By Stacey Laskin, an Advocate from the Chicago Binder & Binder® office
Stacey Laskin is an Advocate from Binder & Binder®, and is a graduate of The Ohio State University Moritz School of Law. Although she is stationed out of the Binder & Binder® Chicago office, she travels frequently to meet clients for hearings in Michigan, Ohio, North Dakota, Nebraska, and Wisconsin.
You’ve spent restless nights playing out the exchange. The judge is a kindly woman in a black robe, she smiles, and she asks you, “What’s wrong?” You both cry together, and then she hands you a check, which you use to pay off your mortgage and buy a celebratory chocolate cake.
Then you wake up to spend another day worrying about why Dr. So Busy won’t answer the phone and whether you should wear new shoes to your hearing. The entire process is exhausting. And this is why, after your hearing, you’ll inevitably still have questions.
These are the ones I’m most commonly asked:
Did I Win? Social Security judges, experts and representatives speak in jargon. We use abbreviations, numbers, regulations and rule citations to talk about the experiences you live. As a result, it can be difficult to determine exactly what happened at a hearing.

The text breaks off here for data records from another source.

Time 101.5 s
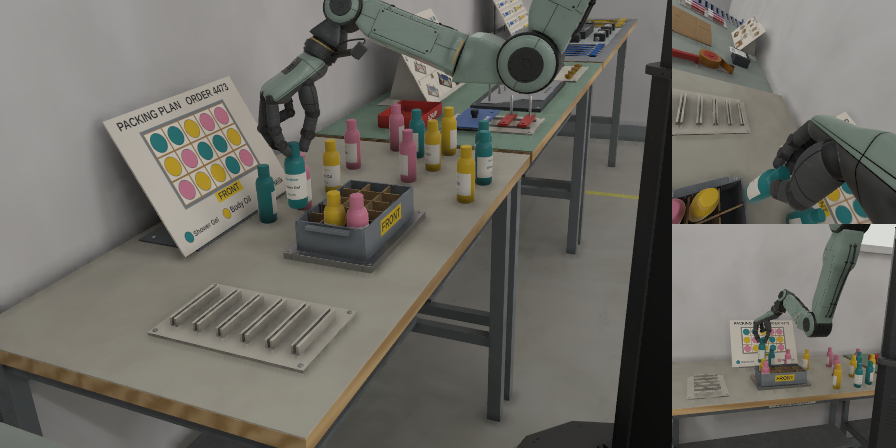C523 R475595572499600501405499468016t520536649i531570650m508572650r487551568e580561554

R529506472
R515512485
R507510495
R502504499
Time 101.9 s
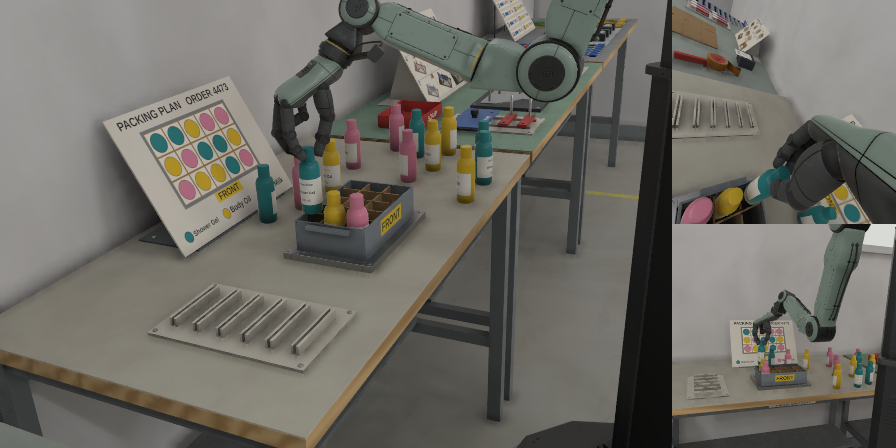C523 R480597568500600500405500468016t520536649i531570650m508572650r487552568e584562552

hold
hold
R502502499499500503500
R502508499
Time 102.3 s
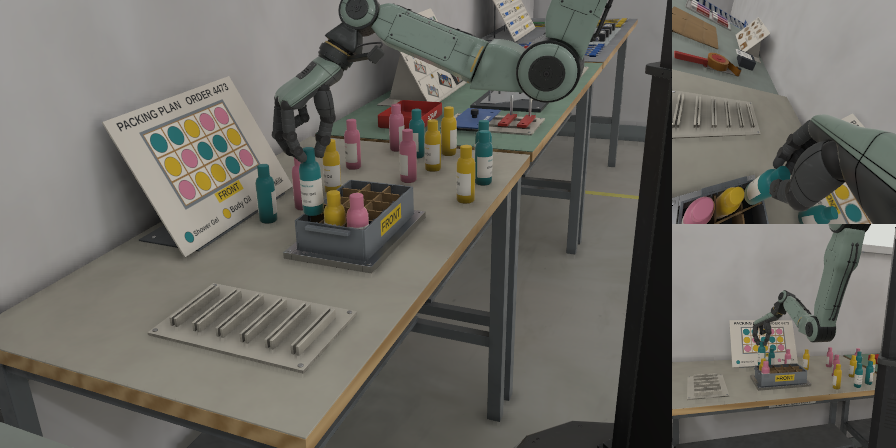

Occasionally, a judge will issue an official decision at a hearing. Other times, a judge will only give an indication as to what his or her decision may be. More often than not, the hearing ends with some ambiguity.
Even when the judge explicitly states that he or she has issued a decision on-the-record, many clients don’t realize they’ve won benefits until afterward, when I’ve shaken their hands and expressed my congratulations.
This proves there really is no such thing as a stupid question. I should be able to help decipher the “harrumphs” and the code words.